Home > Other > Doctor Olaf van Schuler's Brain > Page 3
Doctor Olaf van Schuler's Brain Page 3

by Kirsten Menger-Anderson


  The men might have persisted, might have forced their way into the room, had not their leader, a weathered sailor with a gut that had braved the fiercest storms, vomited. Those behind him retreated, a rush of uncertain feet and laughter from the men too far back to have seen the remains.

  “Don’t touch a thing!” Clementius commanded. He stepped into the room. “Bring a lantern!” he cried to the servant girl, who still crouched by the door, tears blinding her to the sight, perhaps even the stench of the room.

  “Fetch it now!” Clementius said. The girl looked at Richard, who stared vacantly at his wife’s one intact shoe. The flesh of Gardenia’s foot still gave form to the cloth and the bronze buckle remained tightly fastened.

  “She was drinking when I left her. She had a flask in one hand and a tankard of ale in the other. She was alive.” Hands clasped, Richard might have fallen to his knees, save for the slime that covered the floor and reminded him of his dignity.

  “A fiery death!” the doctor said. The tail of his night robe swung as he shifted his weight, surveying the dim room. “And yet — the wooden barrels are intact. And the blanket.” He ran a finger over the wall behind him where a mucuslike substance had begun to congeal.

  “’Tis the curse of her family,” Richard said, both hands now covering his tearstained cheeks. “Her father died in flames, and his father before him. The bedchamber caught fire. A curse. We are cursed!”

  The doctor sniffed his fingers and held them aloft so that the dim light from the kitchen fire could illuminate them. “It’s as I’ve read,” he said. “Exactly as I’ve read.”

  “I loved her,” Richard added. “Loved her with all my heart.”

  The bright light of a lamp, held aloft from somewhere in the kitchen and approaching rapidly, filled the room and confirmed that the slimy matter coating the floor and stone walls had a dull yellow cast.

  Richard jumped back, nearly colliding with the doctor, who had turned to order the servant girl forward.

  But the approaching figure was not the servant girl.
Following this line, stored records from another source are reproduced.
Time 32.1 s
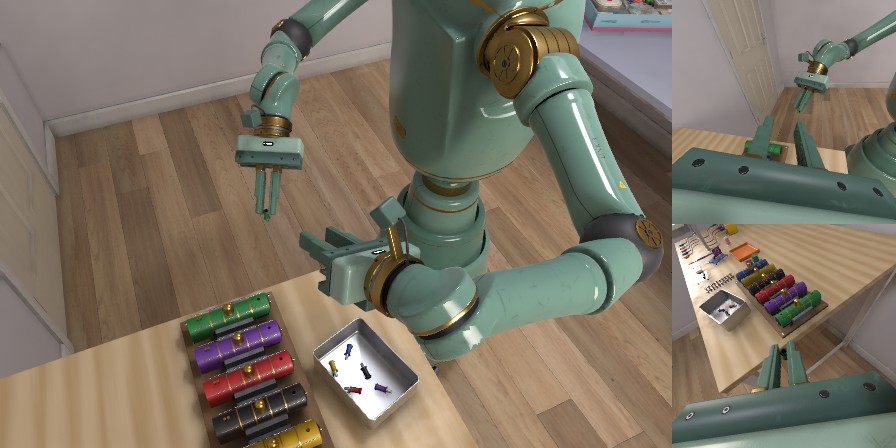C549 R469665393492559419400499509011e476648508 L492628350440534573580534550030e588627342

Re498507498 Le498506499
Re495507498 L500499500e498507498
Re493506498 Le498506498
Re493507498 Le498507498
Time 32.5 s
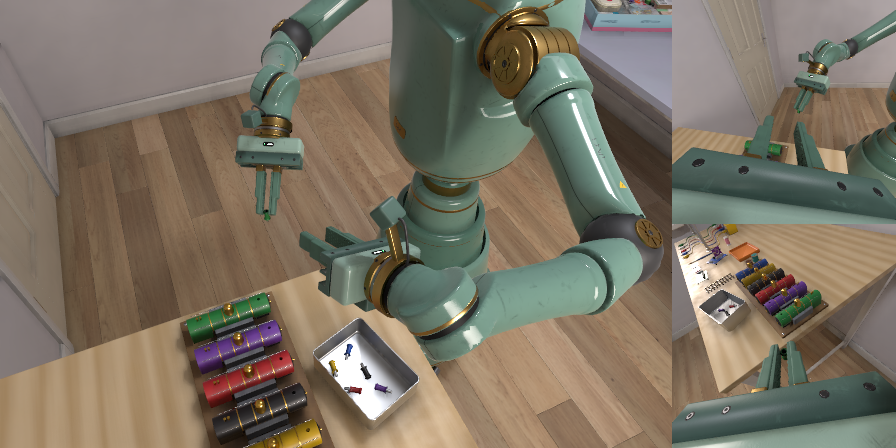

Leading a half-dozen sailors, the constable stood twice as wide as the expected party, his shirt and slacks stuck fast to his skin, drenched by the night’s driving rain.

  “Richard Shaftsbury?” The constable’s eyes found the innkeeper and never once turned to Gardenia’s sole remaining leg, a fact that suggested that the lawman had been apprised of the situation and knew better than to stare directly at the dead woman. Behind the constable, the sailors leaned forward to watch the arrest. “You can come with me peacefully, or I shall be obliged to use force.”

  Lamplight drew his face in shadowed lines, and Richard, eyes locked with the constable’s, believed he saw the outline of iron bars.

  “I’ve done nothing,” he said. But he did not resist when the constable took his shoulder and led him to the stairway.

  Upstairs in the kitchen, the servant girl — perhaps hoping for an explanation, perhaps the answer to an unasked question — watched Richard as the constable charged an unthinkable crime: murder. Even the sailors remained silent.

  “I must have the corpse,” the doctor whispered before the constable yanked Richard away. “Promise me the corpse.”

  “What little remains,” Richard said over his shoulder. “If it is mine to give.”

  “Your innocence is assured,” the doctor said firmly. “Only science can explain the night’s happening.”

  THE WEEKLY GAZETTE reported Gardenia Shaftsbury’s grotesque death on the front page beneath the headline “His Bowells shall be Removed and Burnt,” a punishment which the writer decided fitting for the crime. Not every one agreed, though most all of New York had an opinion. Some felt that Richard should be drawn and quartered; others felt he should hang. Very few knew about Doctor Clementius Steenwyck’s investigation, or that the doctor adamantly maintained that Richard was not guilty.

  The day of the trial dawned clouded and cold. Hoarfrost covered the cobblestones and icicles hung like blades from the boughs of the trees along Broadway. Only a small crowd amassed before the courthouse. Trials held less interest than executions, and that morning the weather encouraged many to remain beside fires. Most came merely to socialize and would disperse long before the proceedings finished.

  Inside the Supreme Court of Judicature, the jury had assembled — men with grim faces and questioning eyes. The eldest, a white-haired man in a knee-length jacket, chewed a slab of smoked beef, which perfumed the room with hickory. The youngest, still red from a rigorous scrubbing, looked to be no more than eighteen. The magistrate had not yet entered, but the witnesses sat ready: the servant girl, four mariners, the constable, and Doctor Clementius Steenwycks.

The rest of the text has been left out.